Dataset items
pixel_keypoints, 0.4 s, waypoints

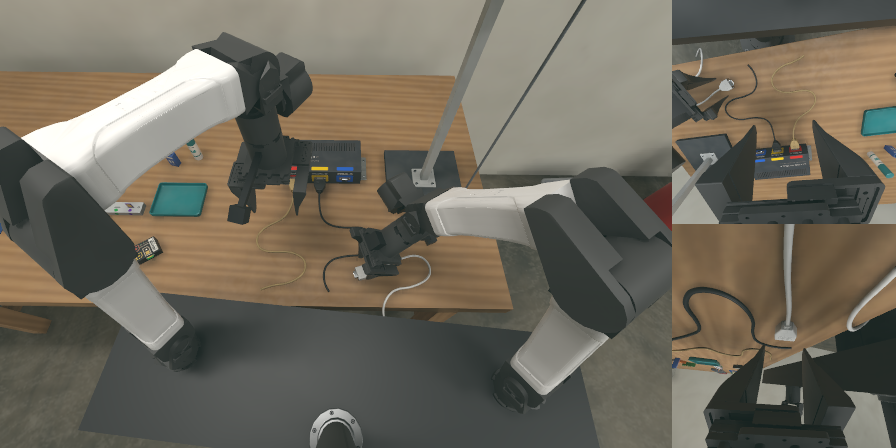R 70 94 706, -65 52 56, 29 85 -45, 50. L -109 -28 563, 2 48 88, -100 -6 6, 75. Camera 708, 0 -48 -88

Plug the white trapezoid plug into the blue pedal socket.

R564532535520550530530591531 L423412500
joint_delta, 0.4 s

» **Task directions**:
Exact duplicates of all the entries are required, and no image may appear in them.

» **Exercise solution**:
pixel_keypoints, 0.4 s, waypoints

R 70 94 706, -65 52 56, 29 85 -45, 50. L -109 -28 563, 2 48 88, -100 -6 6, 75. Camera 708, 0 -48 -88

Plug the white trapezoid plug into the blue pedal socket.

R564532535520550530530591531 L423412500
joint_delta, 0.4 s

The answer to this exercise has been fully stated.